To objectively evaluate the cloud detection results of the proposed method, the trained model is used to infer the test set images. Table 5 shows the average results of the test set and its comparison with the U-Net results, where the inference time is the time it takes the algorithm to complete the cloud detection of a patch of 224 × 224 on the CPU. Table 6 shows the detailed results of the images in the test set. The experimental results show that the overall pixel accuracy of proposed method is 90.54%, which is 2.37% higher than U-Net’s 88.17%; the mPA is 91.36%, which is 7.5% higher than U-Net; the mIoU is 81.53%, which is 6.09% higher than U-Net.
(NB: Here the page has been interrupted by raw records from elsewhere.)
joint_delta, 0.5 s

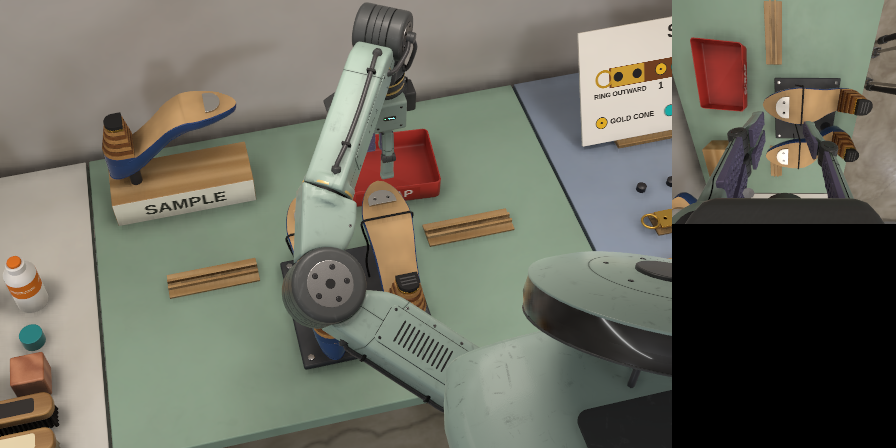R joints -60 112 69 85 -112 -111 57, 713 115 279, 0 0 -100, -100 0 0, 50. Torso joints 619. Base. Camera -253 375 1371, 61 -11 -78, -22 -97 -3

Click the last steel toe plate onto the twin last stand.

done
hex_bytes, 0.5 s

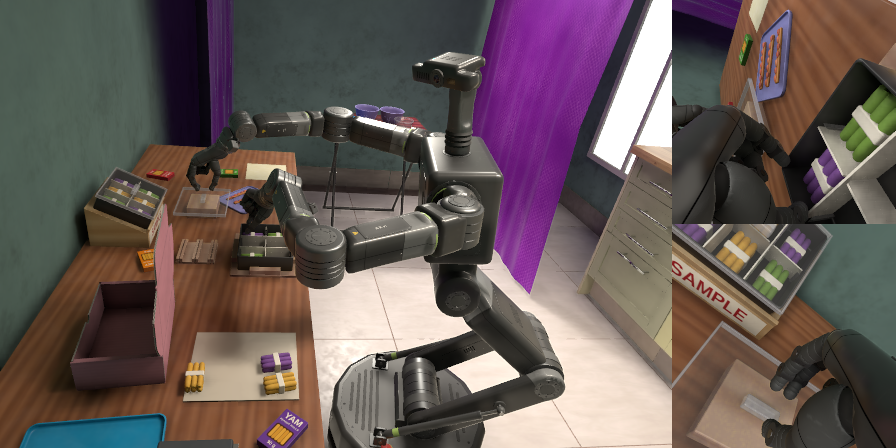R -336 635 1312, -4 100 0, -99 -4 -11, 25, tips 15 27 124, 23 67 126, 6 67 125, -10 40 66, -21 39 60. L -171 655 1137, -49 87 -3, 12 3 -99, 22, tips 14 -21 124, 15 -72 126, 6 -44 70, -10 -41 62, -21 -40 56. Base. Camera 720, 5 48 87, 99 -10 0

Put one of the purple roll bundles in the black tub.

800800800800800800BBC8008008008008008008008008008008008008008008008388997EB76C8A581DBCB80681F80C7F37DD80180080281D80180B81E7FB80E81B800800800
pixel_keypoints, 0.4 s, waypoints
The inference time of proposed method is 2.18 s/patch, and the inference speed is about 5 times faster than that of U-Net.
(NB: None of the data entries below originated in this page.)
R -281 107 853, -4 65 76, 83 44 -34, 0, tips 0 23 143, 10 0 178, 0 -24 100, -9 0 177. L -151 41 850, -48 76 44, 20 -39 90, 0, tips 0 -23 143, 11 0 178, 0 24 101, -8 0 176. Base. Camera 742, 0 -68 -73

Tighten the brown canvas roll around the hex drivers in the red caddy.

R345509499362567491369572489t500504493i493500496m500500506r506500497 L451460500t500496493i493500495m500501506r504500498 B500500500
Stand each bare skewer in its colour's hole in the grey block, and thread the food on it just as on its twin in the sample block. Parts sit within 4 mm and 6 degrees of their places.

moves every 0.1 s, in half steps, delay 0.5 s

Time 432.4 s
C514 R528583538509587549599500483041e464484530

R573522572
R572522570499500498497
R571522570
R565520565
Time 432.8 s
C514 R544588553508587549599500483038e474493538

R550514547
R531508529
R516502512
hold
Table 5 Results comparison of proposed method and U-Net in band 2, 3, and 4
Table 6 Detail results of test set in band 2, 3, and 4

In order to verify the applicability of this method in the thermal infrared band, we apply this method to the band 11 of L8 CCA. Figure 6 shows the cloud detection results of the proposed method for band 11, and Table 7 shows the detailed results of the images in the test set. Experimental results show that for thermal infrared images, the pixel accuracy of proposed method can reach 90.99%. However, because the thermal infrared band of Landsat 8 has a resolution of 100 meters, and the input data is a single-channel image, the thermal infrared image has less information than the visible image. The mPA and mIoU of this method drop to 87.36% and 80.16%, respectively.

Fig. 6
figure 6

Examples of cloud detection in thermal infrared. From top to bottom, the examples are from scenes of LC81590362014051LGN00, LC80310202013223LGN00, LC81320352013243LGN00, LC81390292014135LGN00, LC80630152013207LGN00 and LC81620432014072LGN00. From left to right are the Band 11 input images, the ground truth, and the results of our method

Table 7 Detail results of test set in band 11

4 Conclusion

In this paper, a lightweight deep learning network for cloud detection of visible and thermal infrared remote sensing images is proposed. Depthwise separable convolutions is applied to compress the model of U-Net and accelerate the inference speed of the neural network. The proposed method is verified on Landsat 8 remote sensing images. Experimental results show that the proposed method can efficiently detect clouds on visible and thermal infrared images with high inference speed and low computational cost. Compared with U-Net, the cloud detection results of the proposed network in visible bands are greatly improved; And although the mPA and mIoU decreased in the thermal infrared images, the PA still remained at a high level. The parameters and FLOPs of the network are reduced to 12.4% and 12.8% of U-Net, respectively, and the inference speed increases by nearly 5 times. In the future, the pruning, quantization, and knowledge distillation will be adopted to improve the effectiveness and further compress the model.